– И… я ему нравлюсь, – договорила я, краснея.
– Он сам тебе сказал? – уточнила Фаина с интересом.
– Нет, он хотел сказать. Я же вижу. Сегодня хотел сказать, – призналась я.
– Ой, Сашка, смотри, как бы до кой-чего похлеще дело не дошло. Сама потом ко мне прибежишь, – вдруг улыбнулась Фаина.
Я тоже улыбнулась:
– Не дойдет.
– А теперь давай серьезно, – лицо Фаины снова стало строгим. – У меня насчет тебя еще кое-что имеется и, думаю, это важно не только для тебя. Завтра к вам придет Наталья Сергеевна, будьте с мамой дома.
– Ладно, – пообещала я.
– Сиди здесь, – велела она и вышла из кабинета, притворив дверь.
Сначала я сидела терпеливо, потом походила по комнате, выглянула в окно. У входа стояла только что подъехавшая машина дежурной части. Из нее вывели парнишку примерно моего возраста.
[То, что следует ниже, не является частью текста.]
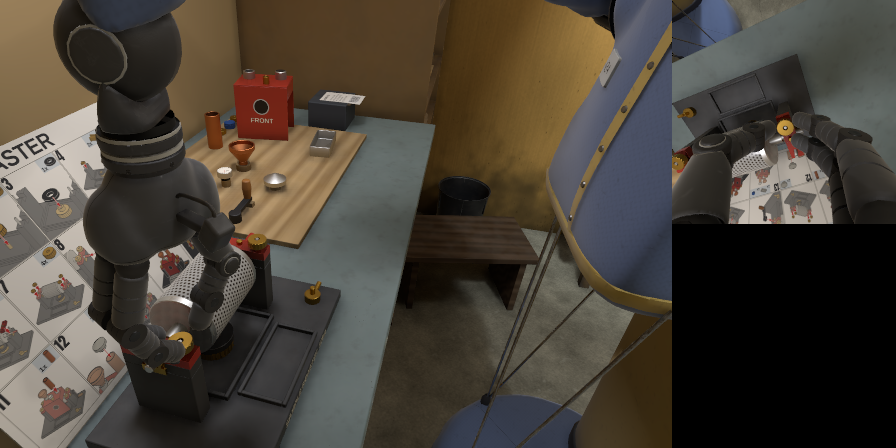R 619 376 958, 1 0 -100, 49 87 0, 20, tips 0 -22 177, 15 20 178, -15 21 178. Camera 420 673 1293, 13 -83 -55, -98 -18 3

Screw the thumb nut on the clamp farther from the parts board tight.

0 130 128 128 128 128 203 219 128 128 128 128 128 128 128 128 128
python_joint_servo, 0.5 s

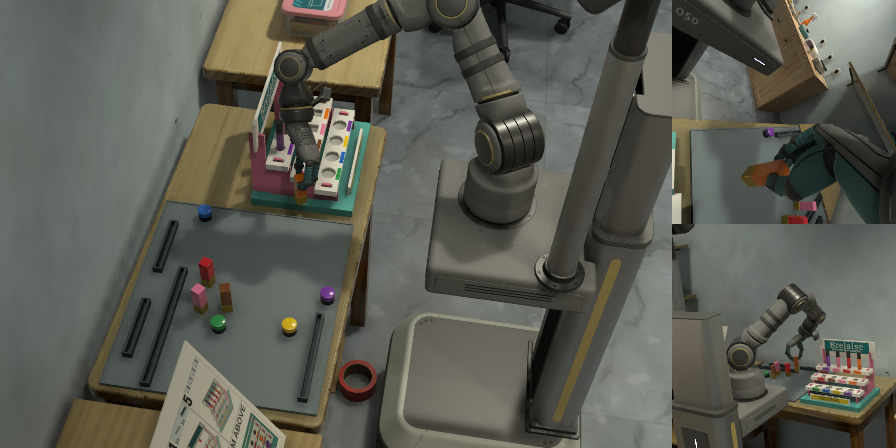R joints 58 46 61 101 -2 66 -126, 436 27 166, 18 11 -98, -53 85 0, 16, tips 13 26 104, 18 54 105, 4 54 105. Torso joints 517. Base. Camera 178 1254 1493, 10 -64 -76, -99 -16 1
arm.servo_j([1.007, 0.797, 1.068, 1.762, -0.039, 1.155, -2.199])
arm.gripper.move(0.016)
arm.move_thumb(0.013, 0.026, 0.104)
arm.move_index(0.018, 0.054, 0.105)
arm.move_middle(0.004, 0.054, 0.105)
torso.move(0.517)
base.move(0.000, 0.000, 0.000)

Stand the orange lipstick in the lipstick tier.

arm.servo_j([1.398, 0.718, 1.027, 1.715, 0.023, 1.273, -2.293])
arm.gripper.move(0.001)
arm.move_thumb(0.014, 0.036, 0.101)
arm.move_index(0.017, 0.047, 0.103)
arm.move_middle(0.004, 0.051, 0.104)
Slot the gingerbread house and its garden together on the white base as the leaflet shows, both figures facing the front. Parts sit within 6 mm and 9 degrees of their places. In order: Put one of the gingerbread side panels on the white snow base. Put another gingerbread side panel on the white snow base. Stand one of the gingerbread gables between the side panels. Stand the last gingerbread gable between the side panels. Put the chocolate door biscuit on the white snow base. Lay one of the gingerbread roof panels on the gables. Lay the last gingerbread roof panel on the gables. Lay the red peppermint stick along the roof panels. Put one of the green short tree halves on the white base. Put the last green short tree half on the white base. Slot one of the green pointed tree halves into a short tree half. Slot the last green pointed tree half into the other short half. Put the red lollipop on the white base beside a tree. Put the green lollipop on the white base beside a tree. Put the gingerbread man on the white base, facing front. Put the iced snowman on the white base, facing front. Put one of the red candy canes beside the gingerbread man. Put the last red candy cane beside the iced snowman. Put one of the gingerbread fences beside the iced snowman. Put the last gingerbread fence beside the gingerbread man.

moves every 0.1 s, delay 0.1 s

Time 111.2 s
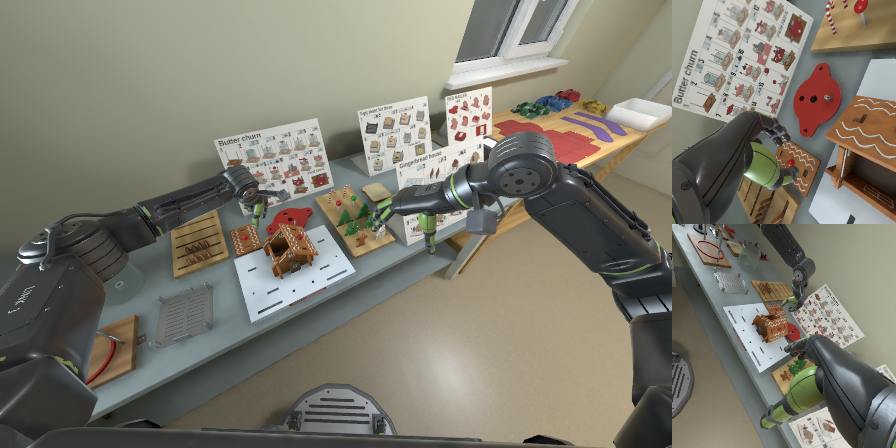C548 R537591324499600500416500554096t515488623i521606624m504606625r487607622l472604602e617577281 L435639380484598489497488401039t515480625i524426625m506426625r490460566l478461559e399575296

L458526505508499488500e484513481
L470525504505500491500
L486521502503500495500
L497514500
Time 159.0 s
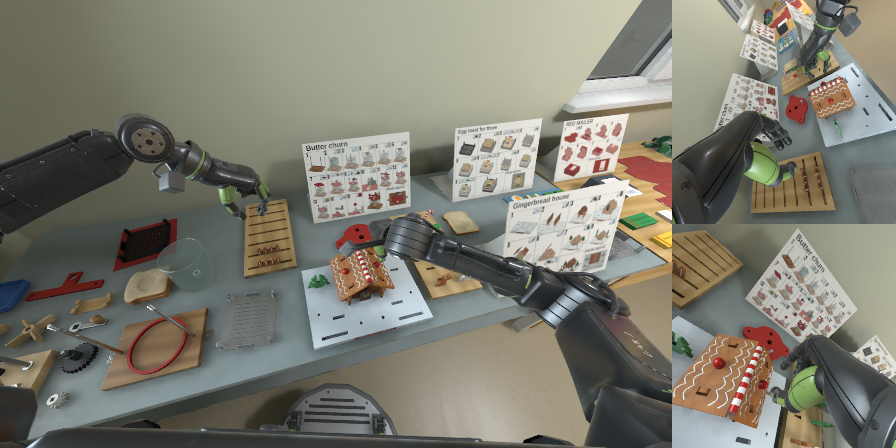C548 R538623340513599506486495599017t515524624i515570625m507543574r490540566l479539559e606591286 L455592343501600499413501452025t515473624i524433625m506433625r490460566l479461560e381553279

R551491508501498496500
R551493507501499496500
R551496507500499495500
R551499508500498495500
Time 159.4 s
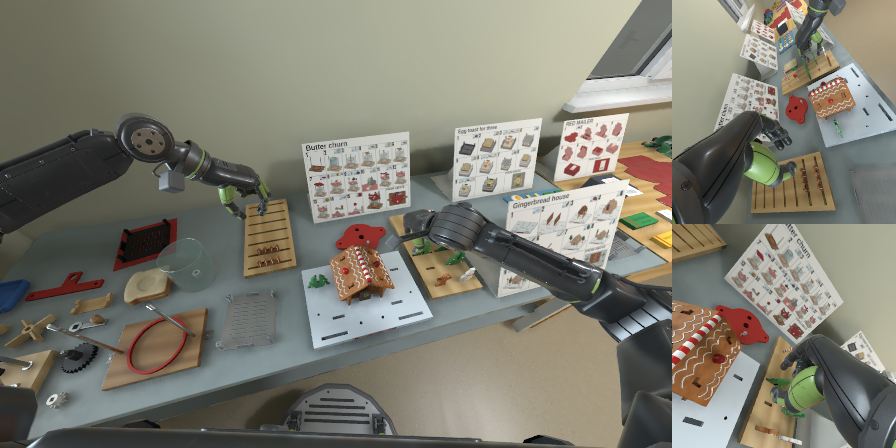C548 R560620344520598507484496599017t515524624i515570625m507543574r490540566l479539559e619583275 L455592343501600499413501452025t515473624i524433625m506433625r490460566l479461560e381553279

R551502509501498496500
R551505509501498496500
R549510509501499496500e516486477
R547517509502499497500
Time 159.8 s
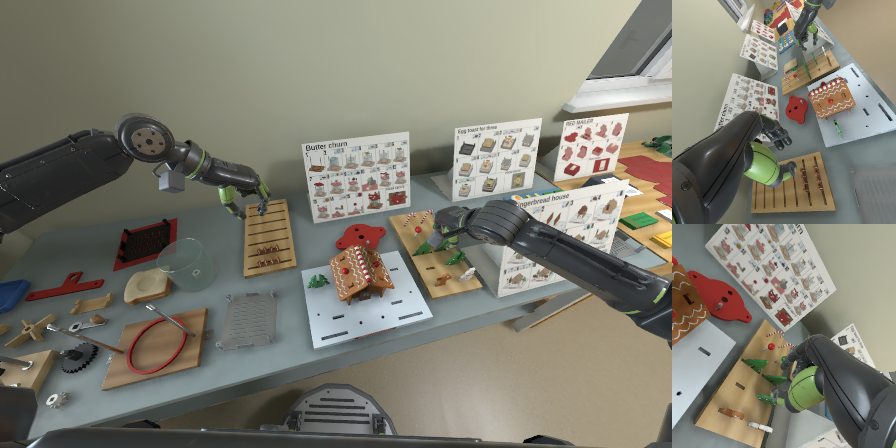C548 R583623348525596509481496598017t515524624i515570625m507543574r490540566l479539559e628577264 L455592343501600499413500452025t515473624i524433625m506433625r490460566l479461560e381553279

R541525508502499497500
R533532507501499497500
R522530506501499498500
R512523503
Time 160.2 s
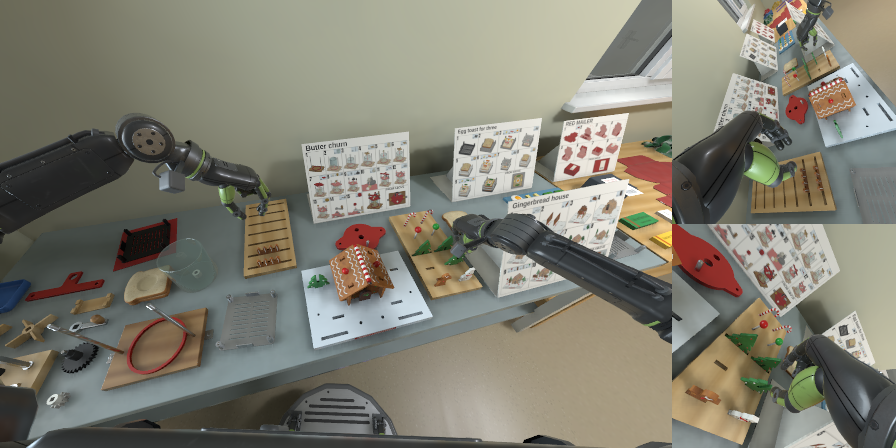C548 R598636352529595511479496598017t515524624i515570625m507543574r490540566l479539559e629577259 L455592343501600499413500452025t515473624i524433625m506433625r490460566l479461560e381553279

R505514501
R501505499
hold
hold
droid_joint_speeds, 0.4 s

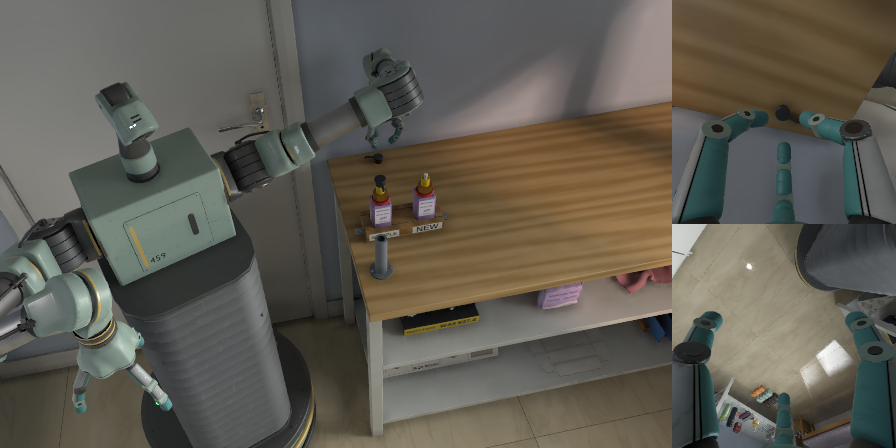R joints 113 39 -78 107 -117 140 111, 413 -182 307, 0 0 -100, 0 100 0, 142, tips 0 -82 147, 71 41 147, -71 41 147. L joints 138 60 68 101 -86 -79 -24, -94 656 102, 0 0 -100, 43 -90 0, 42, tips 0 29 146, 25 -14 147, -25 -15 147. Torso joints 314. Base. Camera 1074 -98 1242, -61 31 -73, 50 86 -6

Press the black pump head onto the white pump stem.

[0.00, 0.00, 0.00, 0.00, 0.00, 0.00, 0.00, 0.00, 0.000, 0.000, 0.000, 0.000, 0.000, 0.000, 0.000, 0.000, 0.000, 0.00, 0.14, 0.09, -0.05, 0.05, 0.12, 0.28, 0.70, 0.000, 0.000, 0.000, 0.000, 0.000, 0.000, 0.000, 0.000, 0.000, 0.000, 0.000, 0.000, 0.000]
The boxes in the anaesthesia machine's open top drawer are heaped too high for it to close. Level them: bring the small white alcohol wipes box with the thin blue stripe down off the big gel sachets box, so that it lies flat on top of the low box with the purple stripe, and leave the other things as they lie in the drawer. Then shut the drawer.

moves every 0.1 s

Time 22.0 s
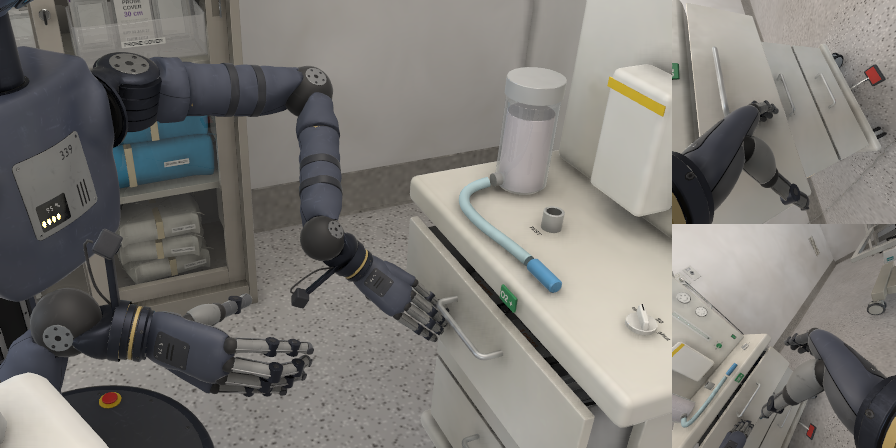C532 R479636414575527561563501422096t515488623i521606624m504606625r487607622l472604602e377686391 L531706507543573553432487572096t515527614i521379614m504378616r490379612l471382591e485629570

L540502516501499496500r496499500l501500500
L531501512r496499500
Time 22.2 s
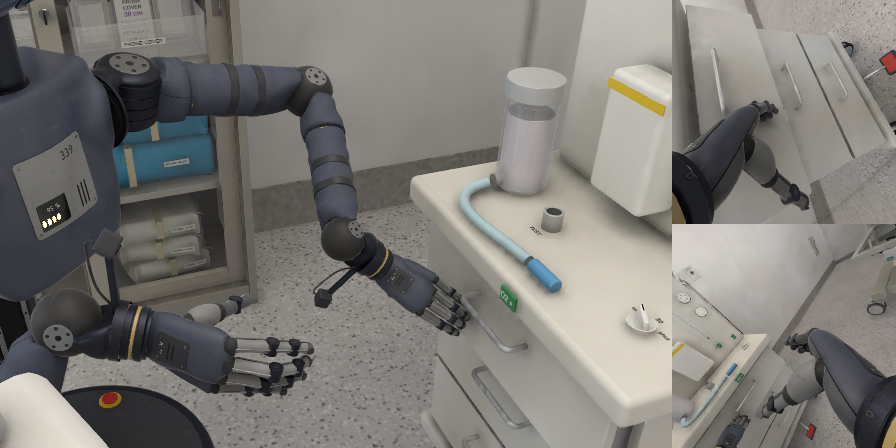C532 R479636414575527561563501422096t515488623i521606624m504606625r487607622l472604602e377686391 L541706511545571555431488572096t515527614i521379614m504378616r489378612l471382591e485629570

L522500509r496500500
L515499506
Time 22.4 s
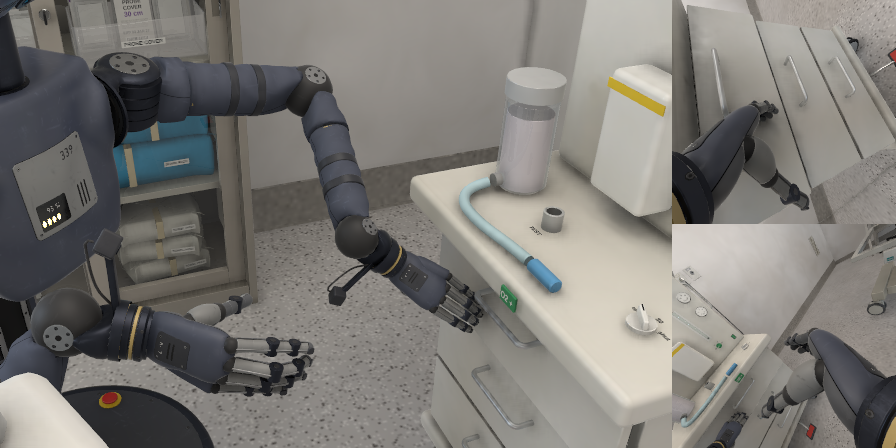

Навстречу вышел дежурный, оглядел его с ног до головы и что-то сказал сопровождающим патрульно-постовым. Они подхватили свою добычу под белы руки и повели его в подъезд, дежурный пошел следом за ними.
Я села на свое место. Через пять минут вошел дежурный с этим пареньком.
– Если это и есть Фаина Алимовна, я так и быть согласен посидеть в ментуре. Кстати, у тя тачка ниче. Еще прокатишь? – паренек косил под блатного, но актерского мастерства пока не хватало, хотя привод сюда у него был, наверняка, не первый.
– Все может быть. Сиди тут и жди, – дежурный оставил его со мной и вышел.
– Ты кто? – спросил меня паренек. Он был белобрысый, с модельной стрижкой, явно следил за собой и в целом был очень симпатичен внешне, просто очень молод и худоват.
– Неважно, – сказала я скучным голосом.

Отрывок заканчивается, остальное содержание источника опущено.